However, the filling should not have a very liquid consistency. Otherwise, the dessert will become moist inside and lose its taste. The filling for profiteroles can be either sweet or savory. At the same time, such buns can not be filled, but served at the table for lunch or simply drunk with tea. The calorie content of the dish reaches approximately 200 kcal per 100 g of product. The indicator is not too high, but you should not consume the treat in large quantities so as not to gain extra pounds.

The simplest recipe using water

When properly kneading the flour mixture, the raw material should become thick, elastic and viscous. In this case, the product should not drain from the spatula. It should be spherical in shape. In addition, it is worth considering that the eggs should be added one at a time. Once the flour mixture is completely mixed with the egg, you can add the following.

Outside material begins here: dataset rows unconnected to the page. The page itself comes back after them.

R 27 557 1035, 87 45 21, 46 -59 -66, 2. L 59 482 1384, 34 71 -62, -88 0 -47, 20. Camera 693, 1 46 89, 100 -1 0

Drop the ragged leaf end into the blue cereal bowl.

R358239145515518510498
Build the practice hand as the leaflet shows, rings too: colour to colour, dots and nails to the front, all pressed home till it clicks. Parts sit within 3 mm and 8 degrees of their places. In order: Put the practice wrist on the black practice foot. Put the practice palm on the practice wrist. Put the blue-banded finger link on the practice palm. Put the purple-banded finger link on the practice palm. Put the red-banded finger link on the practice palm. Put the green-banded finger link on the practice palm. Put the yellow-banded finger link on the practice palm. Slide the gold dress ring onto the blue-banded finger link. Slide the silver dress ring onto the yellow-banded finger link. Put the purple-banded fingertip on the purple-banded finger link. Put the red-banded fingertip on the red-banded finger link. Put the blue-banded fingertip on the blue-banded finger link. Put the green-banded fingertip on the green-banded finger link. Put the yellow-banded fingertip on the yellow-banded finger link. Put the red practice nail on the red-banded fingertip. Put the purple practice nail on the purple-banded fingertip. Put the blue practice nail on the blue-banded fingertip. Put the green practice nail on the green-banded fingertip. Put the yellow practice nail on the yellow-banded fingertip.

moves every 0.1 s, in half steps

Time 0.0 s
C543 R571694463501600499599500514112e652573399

What ingredients will you need?

To create custard flour for cakes at home, you should purchase the following food products:

  • water – 250 ml;
  • butter – 100 g;
  • wheat flour – 160 g;
  • table salt – 6 g;
  • eggs – 220 g.

If the eggs are large, then it is best to use 3 eggs, as well as 1 yolk. It is not recommended to beat in all the eggs at once. Otherwise, the dough may come out with a very runny texture.

Step-by-step cooking process

The step-by-step process of making dough for profiteroles with your own hands requires the following points:

  1. Add butter and table salt to a thick-bottomed saucepan.

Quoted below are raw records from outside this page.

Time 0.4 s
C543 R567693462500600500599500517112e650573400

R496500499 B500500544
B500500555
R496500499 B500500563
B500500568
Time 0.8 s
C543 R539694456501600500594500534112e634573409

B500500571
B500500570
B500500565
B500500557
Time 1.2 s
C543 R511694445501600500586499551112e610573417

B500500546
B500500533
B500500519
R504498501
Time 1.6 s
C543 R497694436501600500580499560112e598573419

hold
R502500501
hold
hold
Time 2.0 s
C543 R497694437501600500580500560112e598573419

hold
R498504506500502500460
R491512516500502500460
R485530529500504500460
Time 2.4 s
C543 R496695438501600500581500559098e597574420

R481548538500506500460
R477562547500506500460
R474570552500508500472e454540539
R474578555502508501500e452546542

  2. Next, the mixture must be placed on medium heat and, stirring occasionally, bring the components to a homogeneous state.
  3. After the water and oil boil, you need to reduce the heat and add flour. The contents of the saucepan should be thoroughly mixed, trying to break up all the lumps.
  4. Then, after intensively brewing the dough for 3 minutes. The saucepan must be removed from the stove, having cooled its contents to approximately 70 °C.
  5. Next, you need to add chicken eggs one by one, thoroughly mixing all the ingredients.

After the mass becomes homogeneous, it should be used for its intended purpose.

Option for preparing the base with milk

If you can experiment with the filling for eclairs and put inside from sweet to sour-salty, then the recipe for choux pastry does not allow liberties. The only thing that can be replaced is water with milk. And only if you are preparing the dough with yeast.

To prepare choux pastry with yeast, take:

  • Milk – 200 milliliters;
  • Flour - 200 grams;
  • Melted butter - ¼ cup;
  • Chicken eggs – 4 pcs.;
  • Dry yeast – 10 grams;
  • Salt – 5 grams;
  • Sugar – 5 grams.

First, beat the eggs until foamy. Pour the flour into a bowl and pour in the boiled milk. Beat with a mixer until we get a homogeneous mass.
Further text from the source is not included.